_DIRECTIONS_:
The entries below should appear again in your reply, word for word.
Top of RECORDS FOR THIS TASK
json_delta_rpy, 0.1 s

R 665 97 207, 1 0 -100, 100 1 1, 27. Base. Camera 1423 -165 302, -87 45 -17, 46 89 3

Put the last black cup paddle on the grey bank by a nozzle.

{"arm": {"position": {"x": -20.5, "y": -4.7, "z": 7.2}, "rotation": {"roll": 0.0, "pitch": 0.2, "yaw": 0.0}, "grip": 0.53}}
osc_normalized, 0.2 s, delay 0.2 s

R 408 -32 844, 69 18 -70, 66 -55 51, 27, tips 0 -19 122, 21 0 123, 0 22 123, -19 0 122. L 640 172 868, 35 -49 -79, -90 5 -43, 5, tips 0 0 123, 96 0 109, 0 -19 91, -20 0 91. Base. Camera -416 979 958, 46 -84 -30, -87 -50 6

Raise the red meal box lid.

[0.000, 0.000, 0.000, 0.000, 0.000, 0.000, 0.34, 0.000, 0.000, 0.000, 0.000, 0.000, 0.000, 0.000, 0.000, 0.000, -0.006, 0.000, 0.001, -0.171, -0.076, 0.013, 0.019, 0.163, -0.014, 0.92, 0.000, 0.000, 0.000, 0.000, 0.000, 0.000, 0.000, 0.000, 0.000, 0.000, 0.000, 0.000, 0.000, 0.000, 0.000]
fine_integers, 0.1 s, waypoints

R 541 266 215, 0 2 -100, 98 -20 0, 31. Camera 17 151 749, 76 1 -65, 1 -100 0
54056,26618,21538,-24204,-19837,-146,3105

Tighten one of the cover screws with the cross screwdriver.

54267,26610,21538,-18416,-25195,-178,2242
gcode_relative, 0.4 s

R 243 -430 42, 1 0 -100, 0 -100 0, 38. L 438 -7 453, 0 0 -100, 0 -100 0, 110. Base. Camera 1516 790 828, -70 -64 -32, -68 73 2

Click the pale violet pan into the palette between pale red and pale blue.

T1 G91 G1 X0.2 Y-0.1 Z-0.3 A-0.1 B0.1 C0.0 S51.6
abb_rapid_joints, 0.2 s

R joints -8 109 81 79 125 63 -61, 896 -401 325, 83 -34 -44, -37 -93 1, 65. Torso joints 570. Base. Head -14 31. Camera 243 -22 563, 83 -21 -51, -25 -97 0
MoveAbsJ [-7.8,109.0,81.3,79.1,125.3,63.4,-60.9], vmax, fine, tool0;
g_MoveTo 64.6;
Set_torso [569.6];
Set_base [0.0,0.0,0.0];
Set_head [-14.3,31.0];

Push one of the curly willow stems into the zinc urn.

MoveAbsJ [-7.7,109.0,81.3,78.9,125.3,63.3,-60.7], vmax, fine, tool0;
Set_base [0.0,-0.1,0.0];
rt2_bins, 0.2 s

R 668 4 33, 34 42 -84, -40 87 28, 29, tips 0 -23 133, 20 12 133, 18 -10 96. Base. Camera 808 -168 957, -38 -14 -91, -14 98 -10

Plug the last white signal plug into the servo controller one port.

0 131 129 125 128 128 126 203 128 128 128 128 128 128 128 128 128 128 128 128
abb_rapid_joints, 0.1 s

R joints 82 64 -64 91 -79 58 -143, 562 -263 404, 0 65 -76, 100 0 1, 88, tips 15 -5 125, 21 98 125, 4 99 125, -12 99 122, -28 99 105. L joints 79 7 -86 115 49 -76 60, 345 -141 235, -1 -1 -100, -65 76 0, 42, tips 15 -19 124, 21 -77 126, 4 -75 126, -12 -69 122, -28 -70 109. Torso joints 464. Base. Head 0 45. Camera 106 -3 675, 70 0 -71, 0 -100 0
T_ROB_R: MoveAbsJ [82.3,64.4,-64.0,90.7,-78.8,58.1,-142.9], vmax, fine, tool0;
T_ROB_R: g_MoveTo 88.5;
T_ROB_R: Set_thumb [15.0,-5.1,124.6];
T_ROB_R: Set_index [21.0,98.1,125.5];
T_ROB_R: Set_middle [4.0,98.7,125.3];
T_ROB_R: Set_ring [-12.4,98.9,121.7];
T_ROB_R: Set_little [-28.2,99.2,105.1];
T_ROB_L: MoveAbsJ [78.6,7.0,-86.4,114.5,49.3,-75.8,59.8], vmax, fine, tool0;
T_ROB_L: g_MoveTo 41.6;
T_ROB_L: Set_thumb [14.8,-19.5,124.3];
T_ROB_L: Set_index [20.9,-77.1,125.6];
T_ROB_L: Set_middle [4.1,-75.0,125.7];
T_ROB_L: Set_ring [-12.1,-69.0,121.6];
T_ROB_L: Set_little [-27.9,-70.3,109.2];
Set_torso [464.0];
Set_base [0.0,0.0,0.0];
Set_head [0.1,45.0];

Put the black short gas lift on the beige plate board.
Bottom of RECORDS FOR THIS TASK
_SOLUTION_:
json_delta_rpy, 0.1 s

R 665 97 207, 1 0 -100, 100 1 1, 27. Base. Camera 1423 -165 302, -87 45 -17, 46 89 3

Put the last black cup paddle on the grey bank by a nozzle.

{"arm": {"position": {"x": -20.5, "y": -4.7, "z": 7.2}, "rotation": {"roll": 0.0, "pitch": 0.2, "yaw": 0.0}, "grip": 0.53}}
osc_normalized, 0.2 s, delay 0.2 s

R 408 -32 844, 69 18 -70, 66 -55 51, 27, tips 0 -19 122, 21 0 123, 0 22 123, -19 0 122. L 640 172 868, 35 -49 -79, -90 5 -43, 5, tips 0 0 123, 96 0 109, 0 -19 91, -20 0 91. Base. Camera -416 979 958, 46 -84 -30, -87 -50 6

Raise the red meal box lid.

[0.000, 0.000, 0.000, 0.000, 0.000, 0.000, 0.34, 0.000, 0.000, 0.000, 0.000, 0.000, 0.000, 0.000, 0.000, 0.000, -0.006, 0.000, 0.001, -0.171, -0.076, 0.013, 0.019, 0.163, -0.014, 0.92, 0.000, 0.000, 0.000, 0.000, 0.000, 0.000, 0.000, 0.000, 0.000, 0.000, 0.000, 0.000, 0.000, 0.000, 0.000]
fine_integers, 0.1 s, waypoints

R 541 266 215, 0 2 -100, 98 -20 0, 31. Camera 17 151 749, 76 1 -65, 1 -100 0
54056,26618,21538,-24204,-19837,-146,3105

Tighten one of the cover screws with the cross screwdriver.

54267,26610,21538,-18416,-25195,-178,2242
gcode_relative, 0.4 s

R 243 -430 42, 1 0 -100, 0 -100 0, 38. L 438 -7 453, 0 0 -100, 0 -100 0, 110. Base. Camera 1516 790 828, -70 -64 -32, -68 73 2

Click the pale violet pan into the palette between pale red and pale blue.

T1 G91 G1 X0.2 Y-0.1 Z-0.3 A-0.1 B0.1 C0.0 S51.6
abb_rapid_joints, 0.2 s

R joints -8 109 81 79 125 63 -61, 896 -401 325, 83 -34 -44, -37 -93 1, 65. Torso joints 570. Base. Head -14 31. Camera 243 -22 563, 83 -21 -51, -25 -97 0
MoveAbsJ [-7.8,109.0,81.3,79.1,125.3,63.4,-60.9], vmax, fine, tool0;
g_MoveTo 64.6;
Set_torso [569.6];
Set_base [0.0,0.0,0.0];
Set_head [-14.3,31.0];

Push one of the curly willow stems into the zinc urn.

MoveAbsJ [-7.7,109.0,81.3,78.9,125.3,63.3,-60.7], vmax, fine, tool0;
Set_base [0.0,-0.1,0.0];
rt2_bins, 0.2 s

R 668 4 33, 34 42 -84, -40 87 28, 29, tips 0 -23 133, 20 12 133, 18 -10 96. Base. Camera 808 -168 957, -38 -14 -91, -14 98 -10

Plug the last white signal plug into the servo controller one port.

0 131 129 125 128 128 126 203 128 128 128 128 128 128 128 128 128 128 128 128
abb_rapid_joints, 0.1 s

R joints 82 64 -64 91 -79 58 -143, 562 -263 404, 0 65 -76, 100 0 1, 88, tips 15 -5 125, 21 98 125, 4 99 125, -12 99 122, -28 99 105. L joints 79 7 -86 115 49 -76 60, 345 -141 235, -1 -1 -100, -65 76 0, 42, tips 15 -19 124, 21 -77 126, 4 -75 126, -12 -69 122, -28 -70 109. Torso joints 464. Base. Head 0 45. Camera 106 -3 675, 70 0 -71, 0 -100 0
T_ROB_R: MoveAbsJ [82.3,64.4,-64.0,90.7,-78.8,58.1,-142.9], vmax, fine, tool0;
T_ROB_R: g_MoveTo 88.5;
T_ROB_R: Set_thumb [15.0,-5.1,124.6];
T_ROB_R: Set_index [21.0,98.1,125.5];
T_ROB_R: Set_middle [4.0,98.7,125.3];
T_ROB_R: Set_ring [-12.4,98.9,121.7];
T_ROB_R: Set_little [-28.2,99.2,105.1];
T_ROB_L: MoveAbsJ [78.6,7.0,-86.4,114.5,49.3,-75.8,59.8], vmax, fine, tool0;
T_ROB_L: g_MoveTo 41.6;
T_ROB_L: Set_thumb [14.8,-19.5,124.3];
T_ROB_L: Set_index [20.9,-77.1,125.6];
T_ROB_L: Set_middle [4.1,-75.0,125.7];
T_ROB_L: Set_ring [-12.1,-69.0,121.6];
T_ROB_L: Set_little [-27.9,-70.3,109.2];
Set_torso [464.0];
Set_base [0.0,0.0,0.0];
Set_head [0.1,45.0];

Put the black short gas lift on the beige plate board.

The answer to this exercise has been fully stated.